The areas further into the sight were maybe not as impressive as that main area near the entrance, but we still had a great time wandering down loads of steps, through the jungle and all the way back down to the museum, looking at bits and pieces of ruins along the way - many of them buried under the jungle that surrounds it.

We had a look round the museum and then headed back up to the car on a little shuttle bus, bought a guide book so we could learn more about what we'd seen that day and drove back to El Panchan for some relaxation time!


We ended up back in the big main central restaurant and had huge pizzas and a couple more cocktails for dinner.  We planned the next day and decided to drive to Ocosingo via two sets of waterfalls: Misol-ha and Agua Azul. 

So the next day we set off quite early towards Misol-ha on a windy little road.  It took quite a while to get there and we were a bit nervous because these roads had been described as some of the most dangerous in Mexico and that tourist muggings, vehicle  hold-ups and robbery were not uncommon, but it was really quiet and peaceful and when we got there we walked down to the waterfall - thought about swimming in the beautiful but deep and cold water, but didn't.  Took a few pictures and then decided to move on to Agua Azul where it said there was nicer swomming and more to explore.

Agua Azul was a lot busier with hundreds of children selling stuff in the car park, loads of food and clothes stalls, but a really lovely area for swimming and several sets of stunning waterfalls.  We walked up to the top of the waterfalls, took loads of pictures and enjoyed relaxing and dipping our feet into the cool water.

When we got back down to the bottom we both went swimming in the shallow, calm water after having a little picnic.

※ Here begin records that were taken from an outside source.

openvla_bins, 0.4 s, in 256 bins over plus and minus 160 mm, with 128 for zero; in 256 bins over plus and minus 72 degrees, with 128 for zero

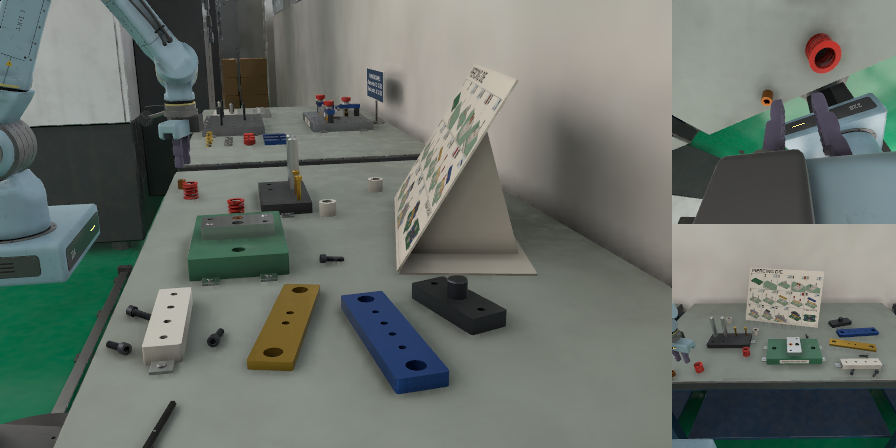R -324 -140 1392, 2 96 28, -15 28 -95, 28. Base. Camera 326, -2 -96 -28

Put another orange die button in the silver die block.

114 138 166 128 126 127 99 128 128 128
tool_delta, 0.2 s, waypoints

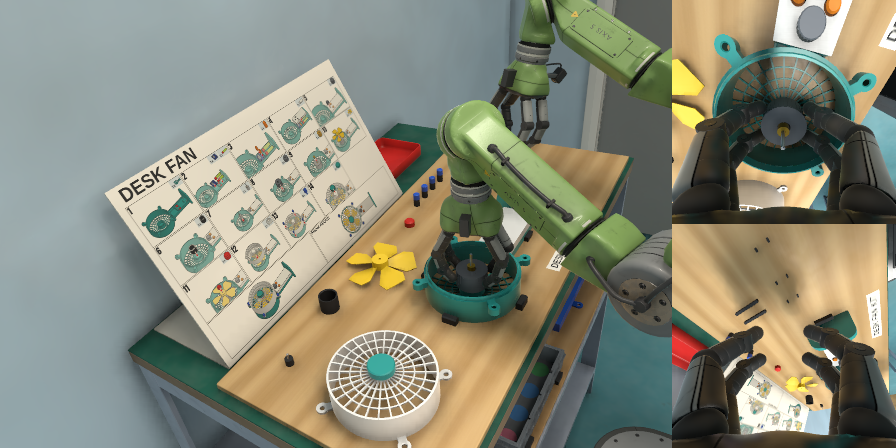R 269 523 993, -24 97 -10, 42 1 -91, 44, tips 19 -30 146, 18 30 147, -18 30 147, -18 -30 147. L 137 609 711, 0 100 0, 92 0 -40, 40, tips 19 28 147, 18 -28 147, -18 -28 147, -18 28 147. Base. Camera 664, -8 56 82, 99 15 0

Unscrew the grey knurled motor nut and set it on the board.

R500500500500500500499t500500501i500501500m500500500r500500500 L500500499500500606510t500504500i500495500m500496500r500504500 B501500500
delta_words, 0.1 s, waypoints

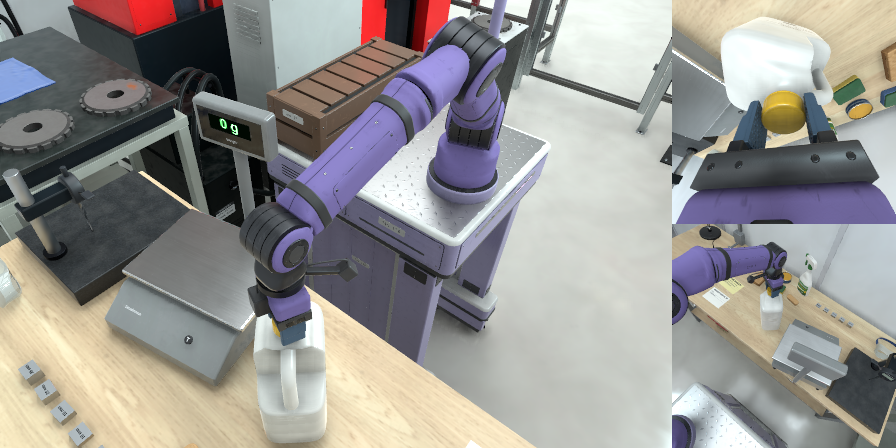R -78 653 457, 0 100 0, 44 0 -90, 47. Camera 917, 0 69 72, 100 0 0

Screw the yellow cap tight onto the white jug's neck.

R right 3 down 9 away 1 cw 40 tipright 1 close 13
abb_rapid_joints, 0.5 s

After lunch we headed on to Ocosingo.  It started raining on the way and by the time we got to Ocosingo it was cold and grey.  We found a hotel and went up to the room for a sleep as it was raining hard and we didn't want to go out at that point.  We thought we'd go out for dinner and a walk around later.


The weather didn't improve much, but we decided to go and find an internet cafe and get a coffee somewhere.  We found a nice coffee place which had balconies looking over the square.  It was pretty cold though so we had to move away from the balcony table and go further inside.

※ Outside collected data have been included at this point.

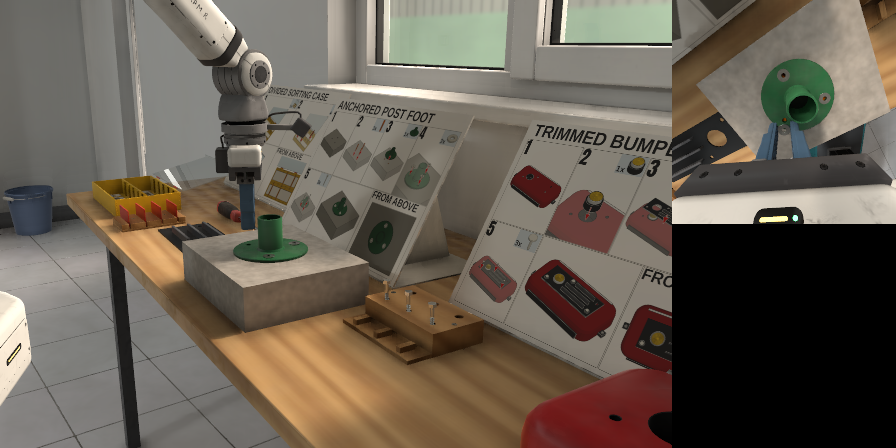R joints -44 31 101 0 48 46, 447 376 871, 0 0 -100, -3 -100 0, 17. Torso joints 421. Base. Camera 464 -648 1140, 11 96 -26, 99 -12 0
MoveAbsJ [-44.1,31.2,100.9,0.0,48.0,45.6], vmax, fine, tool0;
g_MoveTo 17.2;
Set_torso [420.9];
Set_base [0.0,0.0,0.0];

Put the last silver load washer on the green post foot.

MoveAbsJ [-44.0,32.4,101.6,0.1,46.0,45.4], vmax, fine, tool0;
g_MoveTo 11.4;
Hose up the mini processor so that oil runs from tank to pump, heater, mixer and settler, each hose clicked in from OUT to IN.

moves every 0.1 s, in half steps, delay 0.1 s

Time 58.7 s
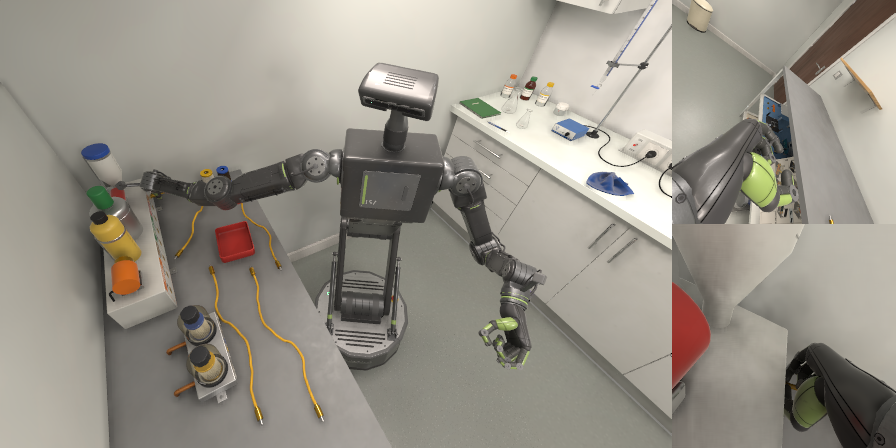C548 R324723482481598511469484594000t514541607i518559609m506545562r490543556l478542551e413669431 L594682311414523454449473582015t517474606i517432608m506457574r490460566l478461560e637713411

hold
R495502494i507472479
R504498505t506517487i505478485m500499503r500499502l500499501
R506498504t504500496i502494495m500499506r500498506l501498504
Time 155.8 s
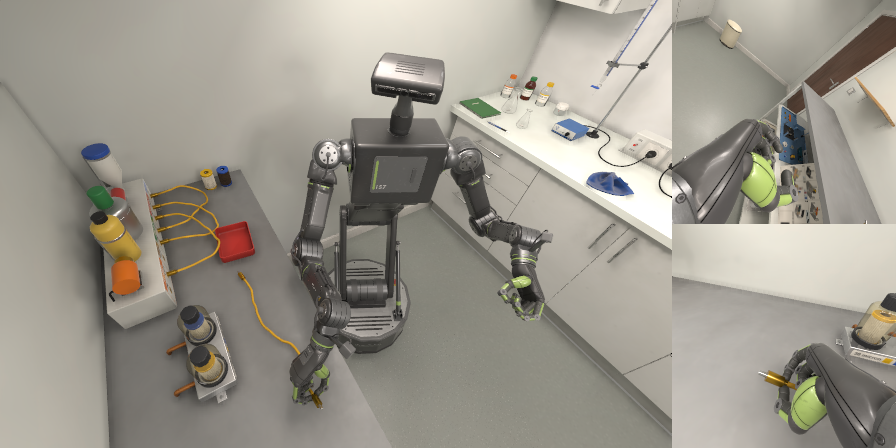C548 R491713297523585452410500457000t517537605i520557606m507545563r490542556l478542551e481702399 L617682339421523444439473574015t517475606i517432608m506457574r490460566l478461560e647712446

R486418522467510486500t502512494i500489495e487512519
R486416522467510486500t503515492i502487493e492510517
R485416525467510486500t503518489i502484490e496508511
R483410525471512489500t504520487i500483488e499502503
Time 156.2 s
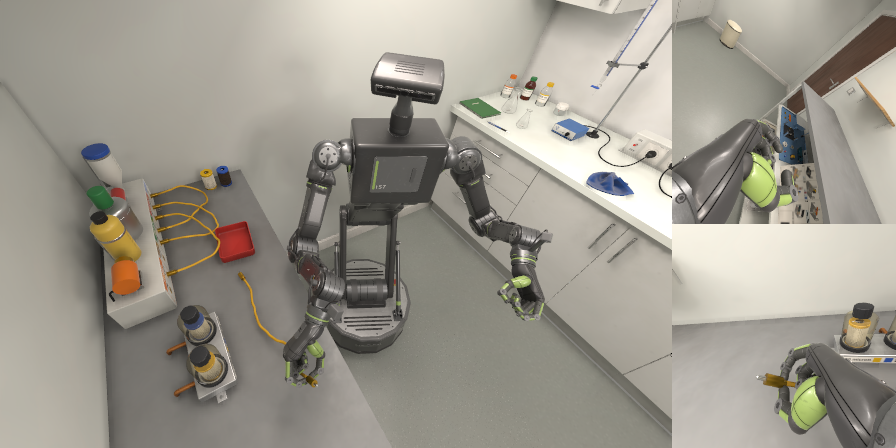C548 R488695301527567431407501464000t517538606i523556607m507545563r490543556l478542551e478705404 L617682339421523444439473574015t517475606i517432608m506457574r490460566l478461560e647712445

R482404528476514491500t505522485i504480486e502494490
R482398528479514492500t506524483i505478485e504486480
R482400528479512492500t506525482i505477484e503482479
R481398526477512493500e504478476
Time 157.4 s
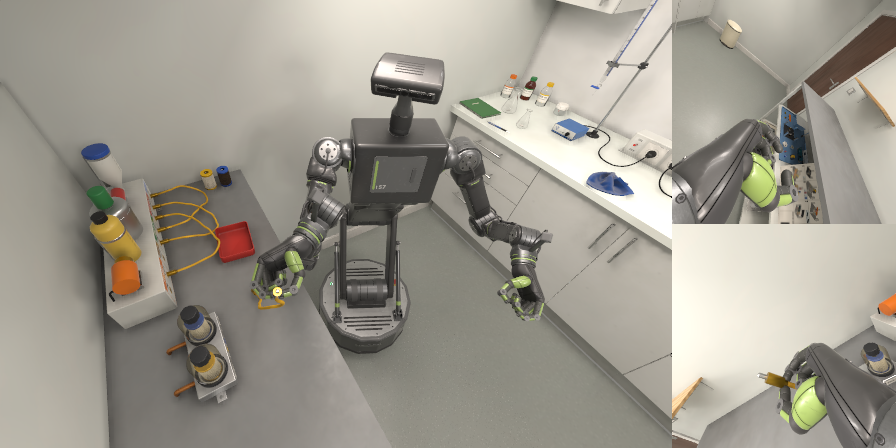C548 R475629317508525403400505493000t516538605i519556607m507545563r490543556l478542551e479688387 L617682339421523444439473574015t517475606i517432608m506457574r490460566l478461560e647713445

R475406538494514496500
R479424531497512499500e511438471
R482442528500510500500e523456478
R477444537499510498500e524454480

We had a small dinner there and then bought a few more snacks to eat at the hotel.  Ocosingo is a pretty small and unremarkable town.  I think the only thing it's known for is the Zapatista movement and at the moment that's all pretty quiet.  So we decided to get up early the next day and visit Tonina (more ruins!) before the inevitable afternoon rain.

Tonina was really different to other ruins we'd been to and really empty and quiet.  It was all set into the hillside and just climbed and climbed with buildings and a lot of steps all seeming like part of one great big hillside building.

It was really fun to explore but kind of scary too as it had not been tidied up for tourists as much and some of the paths would have been closed off at other ruins, but there you could go anywhere you wanted.  Safety was your own concern!

Despite the lack of safety precautions we scrambled all the way to the top where we had a very close encounter with an eagle silently soaring past us, no more than a metre away, and breathtaking views of the valleys of Chiapas.  It really is a beautiful site, if a bit difficult to get to.

It was quite difficult to get back down from the top and we had to do most of it sitting down and sliding on our bums!  It was a bit nerve wracking but a really fun experience.

The museum there was nice and informative, but we knew it was time to get going so that we'd make it to our next big destination: San Cristobal before it got too late.  We stopped off at the supermarket in Ocosingo and stocked up with provisions and set off through Zapatista country to San Cristobal - a place we'd been looking forward to visting and the longest stay on our trip.